Search code examples
scalaapache-sparkshardingdata-partitioning

Spark Partition Dataset By Column Value


(I am new to Spark) I need to store a large number of rows of data, and then handle updates to those data. We have unique IDs (DB PKs) for those rows, and we would like to shard the data set by uniqueID % numShards, to make equal sized, addressable partitions. Since the PKs (unique IDs) are present both in the data and in the update files, it will be easy to determine which partition will be updated. We intend to shard the data and the updates by the same criteria, and periodically rewrite "shard S + all updates accumulated for shard S => new shard S". (We know how to combine shard S + updates = new shard S.)

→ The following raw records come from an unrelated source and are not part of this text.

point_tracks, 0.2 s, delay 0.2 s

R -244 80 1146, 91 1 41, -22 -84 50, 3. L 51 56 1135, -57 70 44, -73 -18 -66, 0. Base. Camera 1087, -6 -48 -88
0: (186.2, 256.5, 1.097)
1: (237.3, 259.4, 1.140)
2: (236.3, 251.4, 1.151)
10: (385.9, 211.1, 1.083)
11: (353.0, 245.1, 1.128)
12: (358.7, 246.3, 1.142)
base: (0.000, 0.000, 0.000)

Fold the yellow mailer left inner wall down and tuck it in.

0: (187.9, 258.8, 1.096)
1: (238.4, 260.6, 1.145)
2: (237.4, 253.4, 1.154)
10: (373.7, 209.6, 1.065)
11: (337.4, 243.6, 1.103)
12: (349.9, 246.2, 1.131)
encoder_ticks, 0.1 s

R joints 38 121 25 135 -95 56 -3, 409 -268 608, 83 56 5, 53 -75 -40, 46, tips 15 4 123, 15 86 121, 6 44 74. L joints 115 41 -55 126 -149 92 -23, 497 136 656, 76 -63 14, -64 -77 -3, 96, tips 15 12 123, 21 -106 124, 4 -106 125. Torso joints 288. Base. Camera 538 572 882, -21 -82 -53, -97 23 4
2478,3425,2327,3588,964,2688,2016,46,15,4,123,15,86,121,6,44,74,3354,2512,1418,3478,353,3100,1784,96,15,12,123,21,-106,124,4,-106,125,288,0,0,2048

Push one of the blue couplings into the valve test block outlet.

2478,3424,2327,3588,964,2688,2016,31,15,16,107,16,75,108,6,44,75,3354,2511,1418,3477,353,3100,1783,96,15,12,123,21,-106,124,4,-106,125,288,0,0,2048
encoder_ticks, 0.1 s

If this is our design, we need to (1) shard a DataFrame by one of its columns (say: column K) into |range(K)| partitions where it is guaranteed that all rows in a partition have the same value in column K and (2) be able to find the Parquet file that corresponds to column_K=k, knowing k = row.uniqueID % numShards.

Is this a good design, or does Spark offer something out of the box that makes our task much easier?

Which Spark class/method should we use for partitioning our data? We are looking at RangePartitioner, but the constructor is asking for the number of partitions. We want to specify "use column_K for partitioning, and make one partition for each distinct value k in range(K)", because we have already created column_K = uniqueID % numShards. Which partitioner is appropriate for splitting on the value of one column of a DataFrame? Do we need to create a custom partitioner, or use partitionBy, or repartitionByRange, or...?

This is what we have so far:

import org.apache.spark.sql.functions._
val df = spark.read
.option("fetchsize", 1000)
.option("driver", "oracle.jdbc.driver.OracleDriver")
.jdbc(jdbc_url, "SCHEMA.TABLE_NAME", partitions, props)
.withColumn("SHARD_ID", col("TABLE_PK") % 1024)
.write
.parquet("parquet/table_name")

Now we need to specify that this DataFrame should be partitioned by SHARD_ID before it is written out as Parquet files.


Solution

  • This works:

    val df = spark.read
    .option("fetchsize", 1000)
    .option("driver", "oracle.jdbc.driver.OracleDriver")
    .jdbc(jdbc.getString("url"), "SCHEMA.TABLE_NAME", partitions, props)
    .withColumn("SHARD_ID", col("TABLE_PK") % 1024)
    .write
    .partitionBy("SHARD_ID")
    .parquet("parquet/table_name")